Time Out For The Record Business

I've noted with great interest the record labels' entry into the digital space recently with special interest in having it their way. They want to be in on the tsunami known as social networking (YouTube, MySpace, et al) as well as preserving their digital copyrights. Well, they're both late to the party and fighting a battle they cannot win. The record business is broken because of their deep desire to hold onto the past (Say CD). They see themselves as manufacturers (Hear them say "product", "units"). Their long-time partner in hit-making ain't what they used to be (radio -- growing less influential as a source for new music for young people). They see themselves as gatekeepers of copyright protection (RIAA lawsuits can't stop piracy). Even the present generation admits that a lot of the music the labels are hawking is long in the tooth (Hip-Hop, for example -- what's next?). The future of the music business is in social networking (they are more obstructionist than constructionist).
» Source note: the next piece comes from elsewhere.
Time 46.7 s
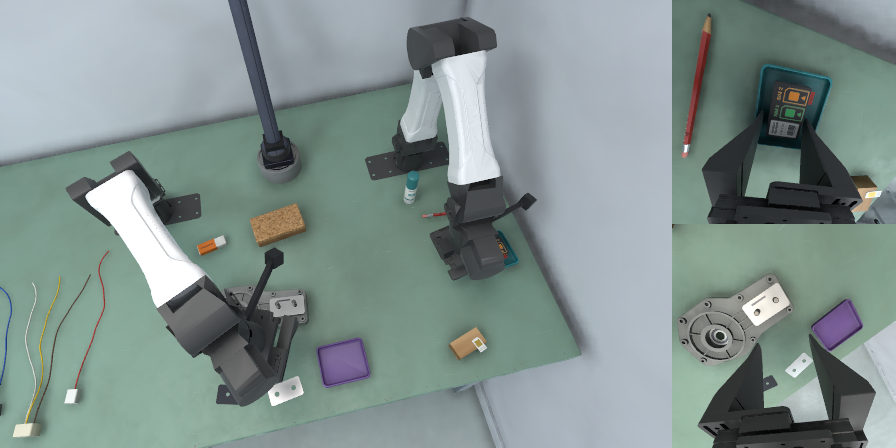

It's time for a time out. Labels are in desperate need of a play date with young entrepreneurs (turn them loose, send your lawyers on vacation). Labels need to lead not follow (music drives social networking, build social networks). They need to bust into the mobile space (mobile is the future and music will be a big part of it). If the labels find themselves saying "we're doing these things already", they're cooked. Just ask any Internet-savvy, mobile connected, multitasking representative of the next generation.